Make sure you are comfortable with z-scores, standard deviations, and the visual tools from this chapter before proceeding. If any concept feels shaky, revisit the Python code examples and run them with your own data. The best way to internalize these ideas is to apply them to a sport and team you follow closely. Calculate your team's mean and standard deviation of scoring, check the normality of their distribution with a QQ plot, and compare their z-score to the rest of the league. When you can do this fluently, you are ready for Chapter 7.
Practice Exercises
Exercise 6.1: Central Tendency Analysis Collect the last 17 games of scoring data for an NFL team (or any sport you follow). Calculate the mean, median, trimmed mean (10%), and weighted average (alpha = 0.9). Which measure do you think best represents the team's current scoring ability? Why?
Exercise 6.2: Variability and Betting For the same team, calculate the standard deviation and IQR of their scoring. Then find an opponent and do the same. Based on the variability measures, which team is more predictable? If these two teams were playing, how would you use this variability information to evaluate a point spread bet versus a totals bet?
Exercise 6.3: Correlation Investigation Using publicly available team statistics for any league, compute the correlation between at least five different statistics and wins. Which statistic has the strongest correlation? Which has the weakest? Are any of the weak correlations surprising? Can you explain why a commonly cited statistic might have a weak correlation with winning?

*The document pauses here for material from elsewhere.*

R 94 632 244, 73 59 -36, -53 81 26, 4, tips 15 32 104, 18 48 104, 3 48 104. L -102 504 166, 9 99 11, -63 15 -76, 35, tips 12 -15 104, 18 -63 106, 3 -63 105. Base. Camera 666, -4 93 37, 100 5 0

Exercise 6.4: Visualization Portfolio Create the following visualizations for a sport of your choice: (a) a histogram of scoring with mean and median marked, (b) box plots comparing at least three teams, (c) a scatter plot of the strongest stat-wins correlation you found in Exercise 6.3, (d) a correlation heatmap of at least six variables. Write one paragraph interpreting each visualization.
Exercise 6.5: Era Comparison Choose a single statistic in any sport (passing yards, home runs, goals per game, etc.) and gather the league average and standard deviation for at least three different seasons spread across different eras. Identify the best individual performance in each era and compute z-scores. Which performance was most dominant relative to its era? Did the raw numbers or the z-scores lead you to a different conclusion?
Exercise 6.6: The Full Workflow Pick a team and build a complete descriptive profile: all central tendency measures, all variability measures, QQ plot for normality, and z-score relative to the league. Write a one-page summary of what the data tells you about this team. Then find their next game's point spread and total, and explain whether the descriptive statistics support or challenge the market's numbers.